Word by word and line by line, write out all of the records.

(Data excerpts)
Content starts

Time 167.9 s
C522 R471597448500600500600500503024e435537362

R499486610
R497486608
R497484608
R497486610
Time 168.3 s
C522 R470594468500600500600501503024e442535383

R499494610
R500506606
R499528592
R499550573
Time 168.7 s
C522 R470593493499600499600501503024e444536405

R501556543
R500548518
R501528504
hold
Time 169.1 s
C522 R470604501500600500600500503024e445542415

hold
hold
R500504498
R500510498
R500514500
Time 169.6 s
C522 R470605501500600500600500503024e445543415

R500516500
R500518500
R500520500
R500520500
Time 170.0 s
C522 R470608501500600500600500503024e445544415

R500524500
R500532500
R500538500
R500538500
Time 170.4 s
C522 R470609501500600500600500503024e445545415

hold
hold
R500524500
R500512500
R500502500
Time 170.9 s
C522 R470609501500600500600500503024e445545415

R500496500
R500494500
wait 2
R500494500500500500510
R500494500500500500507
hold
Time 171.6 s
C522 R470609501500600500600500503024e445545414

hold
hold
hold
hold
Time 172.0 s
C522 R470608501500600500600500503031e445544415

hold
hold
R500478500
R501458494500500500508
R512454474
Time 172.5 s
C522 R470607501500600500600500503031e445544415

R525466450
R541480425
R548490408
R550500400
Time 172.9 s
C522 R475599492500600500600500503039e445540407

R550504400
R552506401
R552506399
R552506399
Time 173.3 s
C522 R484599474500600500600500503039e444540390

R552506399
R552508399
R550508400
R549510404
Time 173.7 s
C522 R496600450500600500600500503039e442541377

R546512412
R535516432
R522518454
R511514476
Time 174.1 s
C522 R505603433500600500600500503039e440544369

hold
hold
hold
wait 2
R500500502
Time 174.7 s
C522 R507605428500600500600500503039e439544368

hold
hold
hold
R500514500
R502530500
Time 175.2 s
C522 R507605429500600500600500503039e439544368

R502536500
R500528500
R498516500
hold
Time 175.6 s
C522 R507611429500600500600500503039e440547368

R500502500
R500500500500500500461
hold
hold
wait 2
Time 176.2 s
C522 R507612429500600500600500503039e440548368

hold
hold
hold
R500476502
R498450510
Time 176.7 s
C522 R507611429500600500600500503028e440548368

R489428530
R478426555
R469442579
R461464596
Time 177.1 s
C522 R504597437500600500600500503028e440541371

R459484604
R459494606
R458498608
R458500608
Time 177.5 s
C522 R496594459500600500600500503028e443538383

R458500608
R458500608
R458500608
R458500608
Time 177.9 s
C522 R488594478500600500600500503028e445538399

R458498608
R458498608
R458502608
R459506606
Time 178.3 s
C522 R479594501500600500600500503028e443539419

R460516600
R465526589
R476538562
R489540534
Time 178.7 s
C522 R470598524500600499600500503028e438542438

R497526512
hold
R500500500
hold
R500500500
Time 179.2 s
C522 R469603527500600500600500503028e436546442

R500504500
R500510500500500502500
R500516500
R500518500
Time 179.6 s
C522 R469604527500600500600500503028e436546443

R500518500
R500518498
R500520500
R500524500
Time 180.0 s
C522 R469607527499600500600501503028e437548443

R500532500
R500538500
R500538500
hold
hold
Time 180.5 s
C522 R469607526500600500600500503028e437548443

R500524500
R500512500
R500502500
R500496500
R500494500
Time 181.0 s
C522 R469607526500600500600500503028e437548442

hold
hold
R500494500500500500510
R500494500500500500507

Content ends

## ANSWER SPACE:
Time 167.9 s
C522 R471597448500600500600500503024e435537362

R499486610
R497486608
R497484608
R497486610
Time 168.3 s
C522 R470594468500600500600501503024e442535383

R499494610
R500506606
R499528592
R499550573
Time 168.7 s
C522 R470593493499600499600501503024e444536405

R501556543
R500548518
R501528504
hold
Time 169.1 s
C522 R470604501500600500600500503024e445542415

hold
hold
R500504498
R500510498
R500514500
Time 169.6 s
C522 R470605501500600500600500503024e445543415

R500516500
R500518500
R500520500
R500520500
Time 170.0 s
C522 R470608501500600500600500503024e445544415

R500524500
R500532500
R500538500
R500538500
Time 170.4 s
C522 R470609501500600500600500503024e445545415

hold
hold
R500524500
R500512500
R500502500
Time 170.9 s
C522 R470609501500600500600500503024e445545415

R500496500
R500494500
wait 2
R500494500500500500510
R500494500500500500507
hold
Time 171.6 s
C522 R470609501500600500600500503024e445545414

hold
hold
hold
hold
Time 172.0 s
C522 R470608501500600500600500503031e445544415

hold
hold
R500478500
R501458494500500500508
R512454474
Time 172.5 s
C522 R470607501500600500600500503031e445544415

R525466450
R541480425
R548490408
R550500400
Time 172.9 s
C522 R475599492500600500600500503039e445540407

R550504400
R552506401
R552506399
R552506399
Time 173.3 s
C522 R484599474500600500600500503039e444540390

R552506399
R552508399
R550508400
R549510404
Time 173.7 s
C522 R496600450500600500600500503039e442541377

R546512412
R535516432
R522518454
R511514476
Time 174.1 s
C522 R505603433500600500600500503039e440544369

hold
hold
hold
wait 2
R500500502
Time 174.7 s
C522 R507605428500600500600500503039e439544368

hold
hold
hold
R500514500
R502530500
Time 175.2 s
C522 R507605429500600500600500503039e439544368

R502536500
R500528500
R498516500
hold
Time 175.6 s
C522 R507611429500600500600500503039e440547368

R500502500
R500500500500500500461
hold
hold
wait 2
Time 176.2 s
C522 R507612429500600500600500503039e440548368

hold
hold
hold
R500476502
R498450510
Time 176.7 s
C522 R507611429500600500600500503028e440548368

R489428530
R478426555
R469442579
R461464596
Time 177.1 s
C522 R504597437500600500600500503028e440541371

R459484604
R459494606
R458498608
R458500608
Time 177.5 s
C522 R496594459500600500600500503028e443538383

R458500608
R458500608
R458500608
R458500608
Time 177.9 s
C522 R488594478500600500600500503028e445538399

R458498608
R458498608
R458502608
R459506606
Time 178.3 s
C522 R479594501500600500600500503028e443539419

R460516600
R465526589
R476538562
R489540534
Time 178.7 s
C522 R470598524500600499600500503028e438542438

R497526512
hold
R500500500
hold
R500500500
Time 179.2 s
C522 R469603527500600500600500503028e436546442

R500504500
R500510500500500502500
R500516500
R500518500
Time 179.6 s
C522 R469604527500600500600500503028e436546443

R500518500
R500518498
R500520500
R500524500
Time 180.0 s
C522 R469607527499600500600501503028e437548443

R500532500
R500538500
R500538500
hold
hold
Time 180.5 s
C522 R469607526500600500600500503028e437548443

R500524500
R500512500
R500502500
R500496500
R500494500
Time 181.0 s
C522 R469607526500600500600500503028e437548442

hold
hold
R500494500500500500510
R500494500500500500507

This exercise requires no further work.